Usually, the interviews are edited so that the recollections are truly in the words of the soldiers, but sometimes the narration takes the form of a conversation between a soldier and an interviewer. The former format is far more successful, partly because the interviewer's voice always seems intrusive and partly because uninterrupted narration from the veterans packs more emotional punch.

Throughout, the narrators show remarkable eloquence. The triumphs and the pride of war are plentiful here, and each veteran tells his story with a sense of honor, but it's the trials and tragedies that are most interesting (and, surprisingly enough, sometimes quite funny). From jammed guns at Normandy to freezing, underdressed infantrymen at the Battle of the Bulge, it's not always the gore that's gripping.

That said, the gore is plentiful, and plenty upsetting. Not for the faint of heart, for death fills this audiobook. Particularly in "War in the Pacific," the stench of death veritably wafts through the speakers. The almost-universal sense of survivor guilt permeates each audio. The interviewer asks several men if they can make sense out of why they lived, and even half a century later, there are no real answers to that question.

When grandpas throughout America talk about the War, there are plenty of disappointments. For one thing, old soldiers never seem to stay on subject. ("Enough with how cold the water was. Get to the scary parts.") And the stories are often left unfinished. Lieutenant So-and-So is mentioned, but then we never find out if he survived.

Listeners will sometimes experience the same frustrations here, but in a way, that adds to the conversational, intimate feel of the audio. It's as if you're listening to old men telling their darkest secrets, and most of these narrators tell their stories so well that it's hard to care when subplots don't get resolved. Nonetheless, even war buffs will get bored occasionally, particularly when interviewer and interviewee discuss the minutiae of military strategy. However, just as soon as the mind starts to wander, these soldiers bring listeners back to full attention. At one point in the D-Day collection, Jerry Markham rambles on about high tide at Normandy before snapping to a spellbinding memory of the first dead man he saw.

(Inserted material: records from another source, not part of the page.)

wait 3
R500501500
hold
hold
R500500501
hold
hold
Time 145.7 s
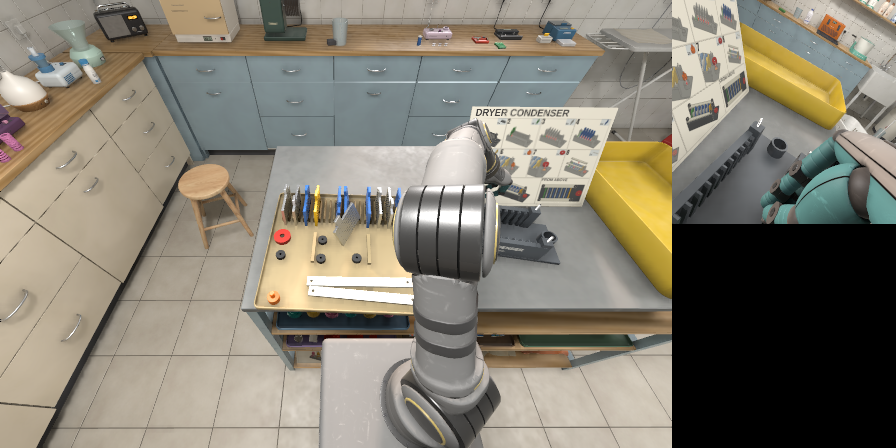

"Half his head was blown off," Markham says. "That's when I knew we were playing for keeps." The tough but desperate tone of Markham's voice captures D-Day as masterfully as the famous scene from “Saving Private Ryan.”

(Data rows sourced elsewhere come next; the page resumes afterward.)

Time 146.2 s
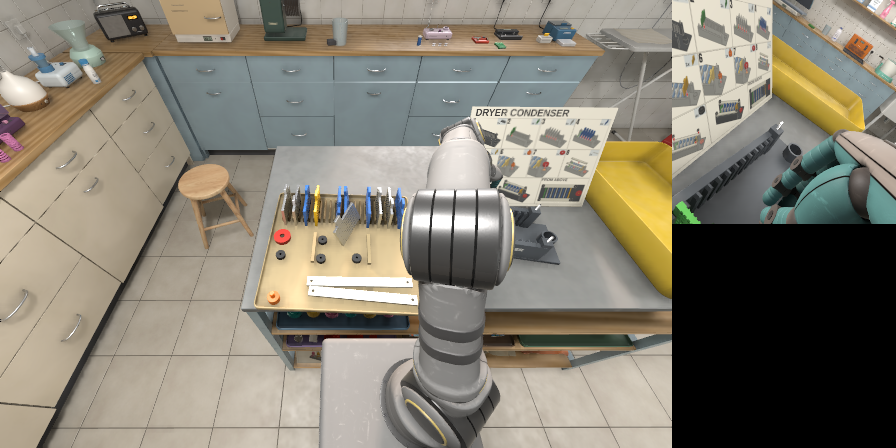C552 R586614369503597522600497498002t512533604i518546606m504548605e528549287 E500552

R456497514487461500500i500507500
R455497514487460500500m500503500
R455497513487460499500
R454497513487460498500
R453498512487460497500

Nonetheless, the production quality sometimes disappoints. In interview-heavy sections, the listener is sometimes privy to utterly superfluous dialogue ("Can you look at me while you're talking?" "Would you like a drink of water?"). And background noise surfaces a few times. But again, the problematic production value makes for a historical document that is, in many ways, more realistic — and therefore more moving. They aren't professional narrators, certainly, but what's surprising is the quality of the storytelling here. These men have had more than 50 years to digest the war, and their descriptions of it often match the high drama and lyricism of quality war fiction.

Sure, the narrators go on tangents. You can hear them breathing and coughing and they pause for long periods to keep from crying. But from the glider pilots to the grunts at Iwo Jima, almost every single soldier describes riveting scenes listeners aren't likely to forget. The reality of it, the propinquity of the narration, bests anything you're likely to see on the History Channel and, in the process, shows the importance and power of first-person audio nonfiction.